Updated by ben leinfelder over 15 years ago
After discussion with Jing and Derik yesterday:
1-we need to make sure we have a server-side version of Kepler that includes the WRP suite.
2-we need to verify that provenance and reporting features work GUI-less
3-we need to make some actions automated: packaging a KAR after execution; uploading that KAR.
will #3 be handled by Jing or by the reporting module?
Updated by ben leinfelder over 15 years ago
In the client-side GUI version of Kepler we open/run workflows and reports like so:
1-Open KAR (contains the workflow and the report layout)
2-Run the workflow (which generates the report when completed and writes it to provenance)
3-Export the run as KAR (contains the workflow that was run, the report layout, the report instance (xml) and a pdf of the report instance).

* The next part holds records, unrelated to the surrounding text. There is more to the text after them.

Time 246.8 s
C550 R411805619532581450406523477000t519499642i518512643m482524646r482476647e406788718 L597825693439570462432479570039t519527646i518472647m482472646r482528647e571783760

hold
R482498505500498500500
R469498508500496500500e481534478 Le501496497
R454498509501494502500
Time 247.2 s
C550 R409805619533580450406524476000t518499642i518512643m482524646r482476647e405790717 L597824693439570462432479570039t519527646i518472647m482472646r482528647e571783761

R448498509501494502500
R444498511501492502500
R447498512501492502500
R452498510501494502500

The execution engine needs to open the workflow from the KAR so that the report layout is available. I believe the current plan only involves the workflow LSID and does not address any report layout issues.

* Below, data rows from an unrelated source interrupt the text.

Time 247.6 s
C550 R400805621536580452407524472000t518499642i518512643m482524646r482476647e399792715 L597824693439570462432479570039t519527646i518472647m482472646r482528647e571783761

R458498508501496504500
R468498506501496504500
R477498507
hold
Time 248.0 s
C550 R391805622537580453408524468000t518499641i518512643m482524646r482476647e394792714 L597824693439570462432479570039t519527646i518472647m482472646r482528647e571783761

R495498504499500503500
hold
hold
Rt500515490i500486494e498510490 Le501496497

I'd like to see an execution method that can take a KAR LSID (that contains a workflow and a report layout). It would then perform the three steps above.
Note that the KAREntryHandlers take care of the opening/initializing steps for reporting to work - so that's good (and already built in)!

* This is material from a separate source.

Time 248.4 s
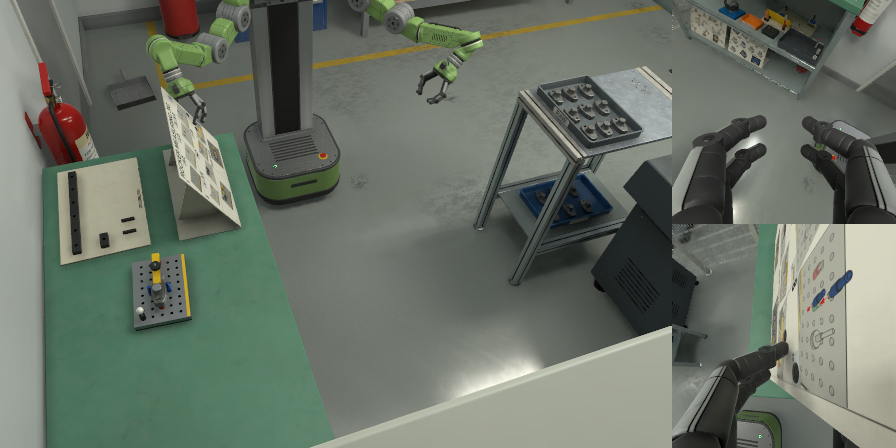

Updated by ben leinfelder over 15 years ago
we've had a couple successful "round trip" runs:upload a workflow KAR (indus)>indus)
-schedule execution (indus)
-execute wf (chico)
-archive results (chico
-view results (indus)
Now we've got to resolve the LSID-changing problem that is happening when we open a KAR with a workflow (bug #4224). Then we should be able to run another end-to-end test
Updated by ben leinfelder about 15 years ago
re-targeting to wrp module, although it may be a 2.0 bug to extend kepler so that it can receive user credentials when running from the command line.
Updated by ben leinfelder about 15 years ago
In terms of the credentials - we can now include them in the configuration xml file that is used by the command line version of Kepler: ConfigNoGUIWithCache.xml
<property name="_domain" class="ptolemy.kernel.util.StringAttribute" value="KNB,DEV" />
<property name="_username" class="ptolemy.kernel.util.StringAttribute" value="uid=kepler,o=unaffiliated,dc=ecoinformatics,dc=org" />
<property name="_password" class="ptolemy.kernel.util.StringAttribute" value="kepler" />
but with the correct user for the TPC group
Updated by ben leinfelder almost 15 years ago
script-based execution still works. There's a slight problem on the Metacat side for the first MOML DTD...but that's on it's way to being resolved.
The report for my test was blank, however...that's a problem.
Updated by ben leinfelder almost 15 years ago
stylesheet issue on the Metacat side of things -- now fixed.
Updated by ben leinfelder almost 15 years ago
installed on my local system - did a roundtrip:
-upload workflow+report
-schedule
-wait
-view PDF report when complete
There are a few minor Metacat updates to be committed, but otherwise things are still working.
Updated by ben leinfelder almost 15 years ago
Need to move the authentication credentials from the old config system (ptolemy-based) to the new configuration.xml system.
Seems as if we will not be passing these params on the commandline, so a purely configuration-based approach will suffice for now.
Updated by Derik Barseghian over 14 years ago
Hey Jing and/or Ben, could you give an update on this bug?
Updated by ben leinfelder over 14 years ago
I know in early february I was able to use the commandline to execute a KAR (after some tweaks) and then Josep was unknowingly helping us make enhancements.
As long as the commandline execution works, I think the webservice-based execution is pretty straightforward.
We should update the dev (metacat) server to have a more recent WRP build of Kepler and make sure the TPC scheduling system is configured to use it.
Updated by Jing Tao over 14 years ago
Early of March, I installed an execution engine on my local machine. I finished a full a cycle - uploaded a kar file from kepler to the server, searched the kar file on the web site, scheduled a job and the job was executed successfully.
So I think the engine works. But it may still need some improvement.
Updated by Jing Tao over 14 years ago
so far the engine works. I am closing the bug.